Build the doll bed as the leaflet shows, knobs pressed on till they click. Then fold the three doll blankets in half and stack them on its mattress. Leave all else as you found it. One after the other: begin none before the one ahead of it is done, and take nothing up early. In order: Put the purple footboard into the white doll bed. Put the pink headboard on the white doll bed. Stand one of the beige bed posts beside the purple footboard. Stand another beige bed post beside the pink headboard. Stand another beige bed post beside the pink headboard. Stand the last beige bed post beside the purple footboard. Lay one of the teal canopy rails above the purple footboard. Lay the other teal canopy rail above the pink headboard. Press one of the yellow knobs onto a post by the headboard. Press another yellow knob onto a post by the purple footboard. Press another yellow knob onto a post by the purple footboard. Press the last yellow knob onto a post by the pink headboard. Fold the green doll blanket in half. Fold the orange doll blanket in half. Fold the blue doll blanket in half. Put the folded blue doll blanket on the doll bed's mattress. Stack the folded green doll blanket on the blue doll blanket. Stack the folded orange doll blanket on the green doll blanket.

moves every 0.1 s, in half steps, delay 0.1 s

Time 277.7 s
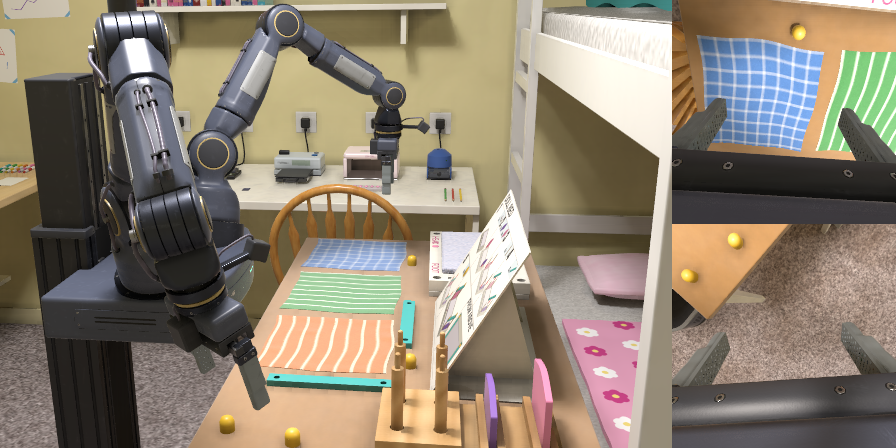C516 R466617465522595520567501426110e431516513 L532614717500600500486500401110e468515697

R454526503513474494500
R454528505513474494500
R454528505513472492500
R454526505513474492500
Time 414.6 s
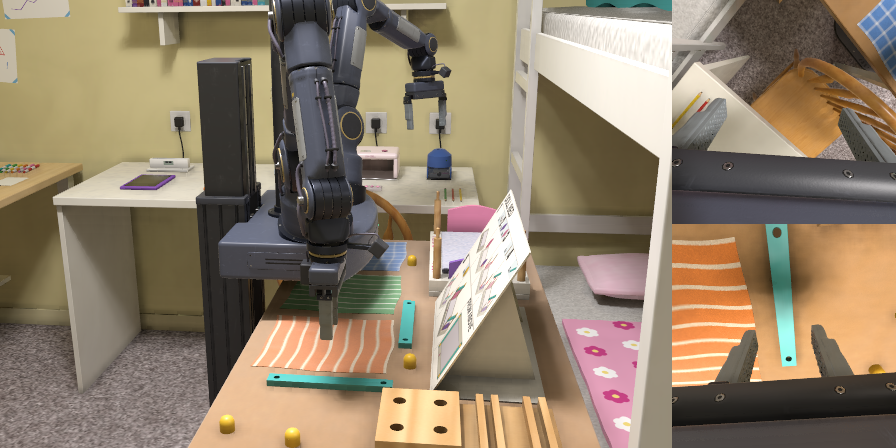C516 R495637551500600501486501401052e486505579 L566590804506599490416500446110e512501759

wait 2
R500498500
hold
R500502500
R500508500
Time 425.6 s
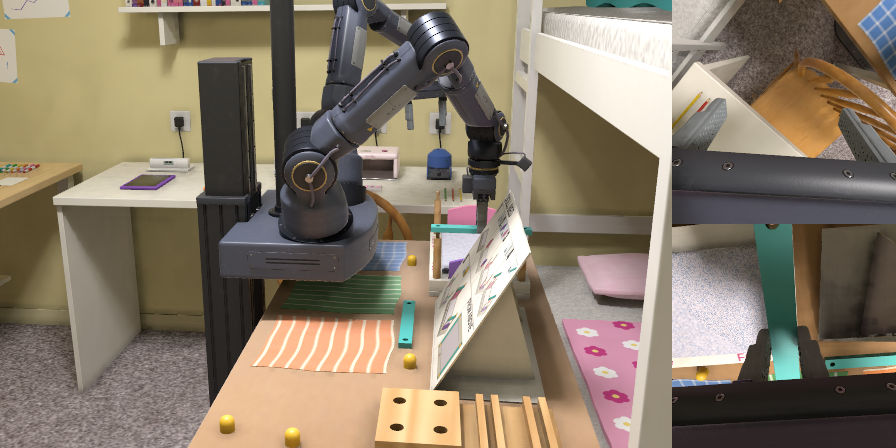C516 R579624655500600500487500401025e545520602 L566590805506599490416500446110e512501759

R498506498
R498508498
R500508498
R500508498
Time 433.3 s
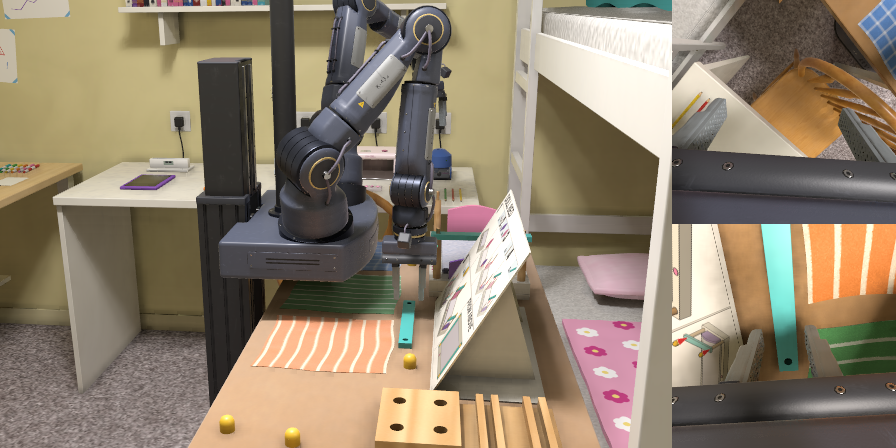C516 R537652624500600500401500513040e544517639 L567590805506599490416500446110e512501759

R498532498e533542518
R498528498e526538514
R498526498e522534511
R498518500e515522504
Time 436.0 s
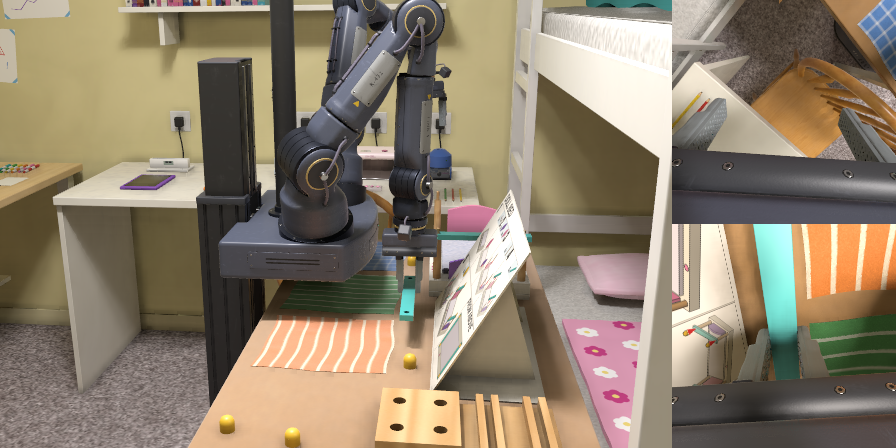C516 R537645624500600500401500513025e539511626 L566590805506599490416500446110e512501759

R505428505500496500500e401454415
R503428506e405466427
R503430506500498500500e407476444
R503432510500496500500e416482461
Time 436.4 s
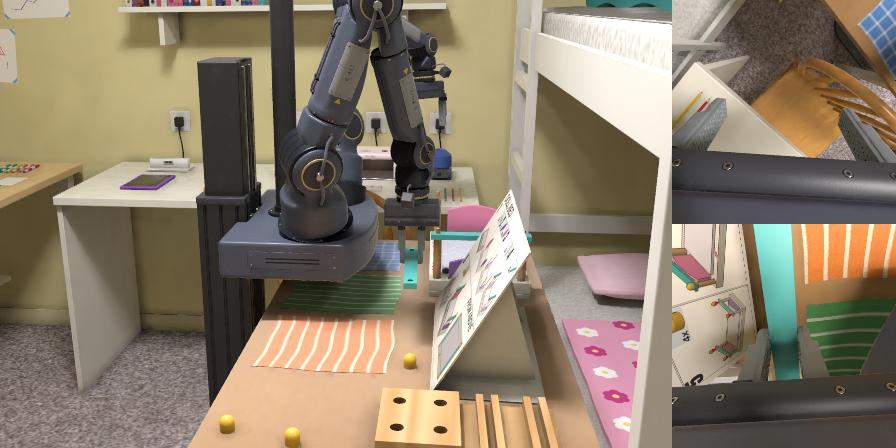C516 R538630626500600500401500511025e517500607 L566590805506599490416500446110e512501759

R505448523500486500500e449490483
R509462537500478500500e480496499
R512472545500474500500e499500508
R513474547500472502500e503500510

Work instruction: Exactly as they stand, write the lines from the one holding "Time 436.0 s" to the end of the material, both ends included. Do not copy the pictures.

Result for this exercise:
Time 436.0 s
C516 R537645624500600500401500513025e539511626 L566590805506599490416500446110e512501759

R505428505500496500500e401454415
R503428506e405466427
R503430506500498500500e407476444
R503432510500496500500e416482461
Time 436.4 s
C516 R538630626500600500401500511025e517500607 L566590805506599490416500446110e512501759

R505448523500486500500e449490483
R509462537500478500500e480496499
R512472545500474500500e499500508
R513474547500472502500e503500510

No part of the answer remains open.